Learn more about life insurance rates
What are your life insurance options when you leave a job?
Most people buy a private life insurance policy if they’re losing coverage through their job. Sometimes, you may be able to transfer or convert your work life insurance coverage to a personal policy, but these options aren’t available with many benefits plans. It’s best to reach out to your human resources department at work first to confirm your options.
No matter which route you choose, there’s a limited time frame (often up to 30 days) between when you leave your job and when your coverage will terminate, so it’s helpful to have a plan in advance.

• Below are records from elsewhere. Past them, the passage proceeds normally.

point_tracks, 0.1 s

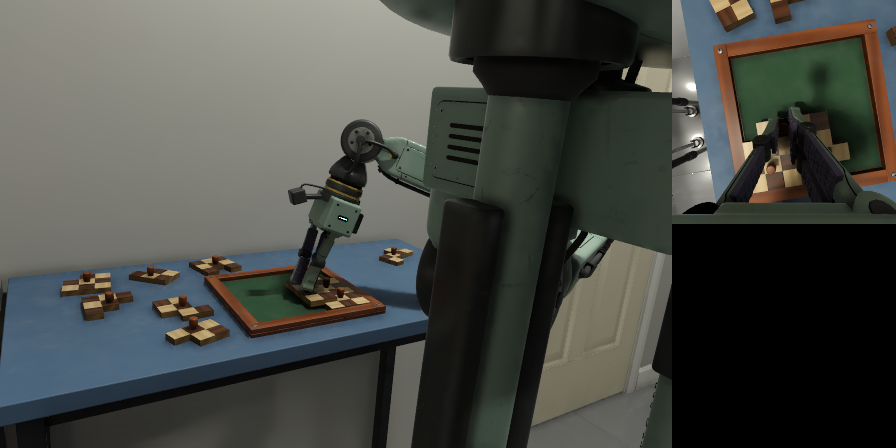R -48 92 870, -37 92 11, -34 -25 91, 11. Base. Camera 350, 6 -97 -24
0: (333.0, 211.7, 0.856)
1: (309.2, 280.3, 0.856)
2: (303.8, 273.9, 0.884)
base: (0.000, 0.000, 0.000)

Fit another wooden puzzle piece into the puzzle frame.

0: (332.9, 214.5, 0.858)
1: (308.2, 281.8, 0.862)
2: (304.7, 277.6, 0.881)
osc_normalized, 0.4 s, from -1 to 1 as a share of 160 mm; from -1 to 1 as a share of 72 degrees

Port your life insurance policy
How does it work?
Your group coverage might be portable — meaning you can keep the coverage if you begin paying the premiums directly to the insurance company, instead of having your employer pay them. Your benefits manager should be able to let you know the necessary steps and paperwork to complete to pursue this route.
Pros
You get to keep your coverage. By porting your policy, you can keep the same coverage you had through your employer with minimal changes to your policy.
No additional health requirements. Generally, if your coverage is portable, you won’t have to take a medical exam or meet other health requirements.
Learn more about how to transfer a life insurance policy
Cons
You may pay more in premiums. It’s possible that your policy might cost more than what you’d pay if you bought a new life insurance policy independently.
You may need to renew each year. Some portable policies become annual renewable term life insurance, which means you’ll need to renew each year at a slightly higher premium.
Convert your group life insurance policy
How does it work?
In some cases, you can convert your group term life insurance into an individual, whole life insurance policy. You may be able to do this directly with the insurer, or you might need to port your coverage first, and then convert it — it depends on the original policy.
Pros
You get to keep your coverage. This option means that you’ll keep the same amount of coverage you had through your original employer. You usually don’t have to take a medical exam in this case, either.
Permanent life insurance doesn’t expire. Whole life and other permanent policies last for the rest of your lifetime, so you won’t have to worry about the coverage lapsing or expiring in the future.
Cons
Expensive premiums. Permanent life insurance is significantly more expensive than term life, so you’ll be paying more in premiums for the same amount of coverage.
Buy your own private life insurance policy
How does it work?
You can buy a private life insurance policy at any time — on your own, through a broker, or through an agent. Once the insurance company of your choice approves you for coverage, you’ll be able to keep your policy no matter how many times you switch jobs.
Pros
Consistent coverage. You won’t have to worry about losing coverage when you change employers in the future. Your private policy will last as long as you keep paying your premiums — or through the length of the term.
Affordable. A private life insurance policy is oftentimes cheaper than porting or converting your work coverage, but it ultimately depends on your health profile. A 30-year-old in good health could pay as little as $26 per month for a 20-year term life insurance policy with a $500,000 payout.
Cons
You may have to take a medical exam. This is a common part of the application process for private life insurance, even though it’s not required for group coverage. However, the exam is free and a medical practitioner can meet you at your home or office — and if you’re young and have just one or two mild health conditions, you might be able to skip this step and be eligible for a no-exam life insurance policy
There’s often a waiting period. It can take up to four to six weeks for an insurer to approve you for coverage, so you might have a coverage gap if you wait to apply until after your employer’s policy expires.